Crumbling IRP scheme – another big BC Supreme Court decision

The BC Supreme Court released an important decision last week in an IRP appeal hearing. This decision opens the door for defences to IRPs that should have worked from the beginning. The decision is located here: Wilson v. British Columbia (Superintendent of Motor Vehicles) 2013 BCSC 1638. This is another example of the crumbling IRP scheme that we’ve discussed before.

The Motor Vehicle Act specifically states that, in order to issue an Immediate Roadside Prohibition, a peace officer must make a demand under the Criminal Code for a breath sample, the result must be either a Warn or a Fail, and the officer must believe as a result of the analysis that the person’s ability to drive is affected by alcohol.

Until last week, the Superintendent’s office refused to consider whether or not there was evidence that the driver’s ability to drive was affected by alcohol. IRPs were regularly issued to individuals who displayed no symptoms of intoxication whatsoever, and these IRPs were upheld on review.

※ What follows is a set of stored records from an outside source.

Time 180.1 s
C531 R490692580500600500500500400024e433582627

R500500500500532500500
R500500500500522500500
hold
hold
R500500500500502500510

In the Wilson case, the driver blew a “Warn” on an ASD and was issued a 3-day prohibition. The only symptom of alcohol consumption Mr. Wilson displayed was an odour of liquor on his breath. At the hearing, it was argued that the police officer did not have reasonable grounds to believe that Mr. Wilson’s ability to drive was affected by alcohol.

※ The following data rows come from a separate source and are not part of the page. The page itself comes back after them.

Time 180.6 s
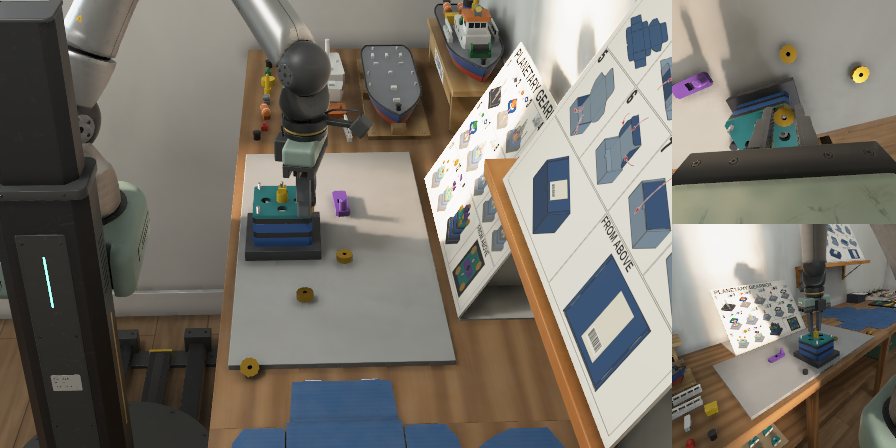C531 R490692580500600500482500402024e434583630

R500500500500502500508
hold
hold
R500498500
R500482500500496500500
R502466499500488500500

The OSMV rejected this argument, saying that the Notice of Driving Prohibition stated the officer’s belief, and that the WARN reading itself was evidence that Mr. Wilson’s ability to drive was affected by alcohol.

In speaking of this approach, the Court held:

[20] If the legislature had intended for a Notice to be issued strictly on the basis of a WARN reading, it could have done so by eliminating the need for the peace officer to believe that the analysis indicated the driving ability to be affected.
[21] A plain reading of the legislation requires more than just a WARN reading. There is no presumption that a driver’s ability to drive is affected by alcohol solely on the basis of a WARN reading.
[22] Unless Mr. Wilson’s ability to drive was affected by alcohol, the peace officer had no basis upon which to issue the Notice.

If you were unsuccessful appealing your IRP to the Superintendent of Motor Vehicles because you were not affected by alcohol (ie, that you argued you were not “drunk” or “impaired”) we believe that you should be entitled to a re-hearing based on this BC Supreme Court decision.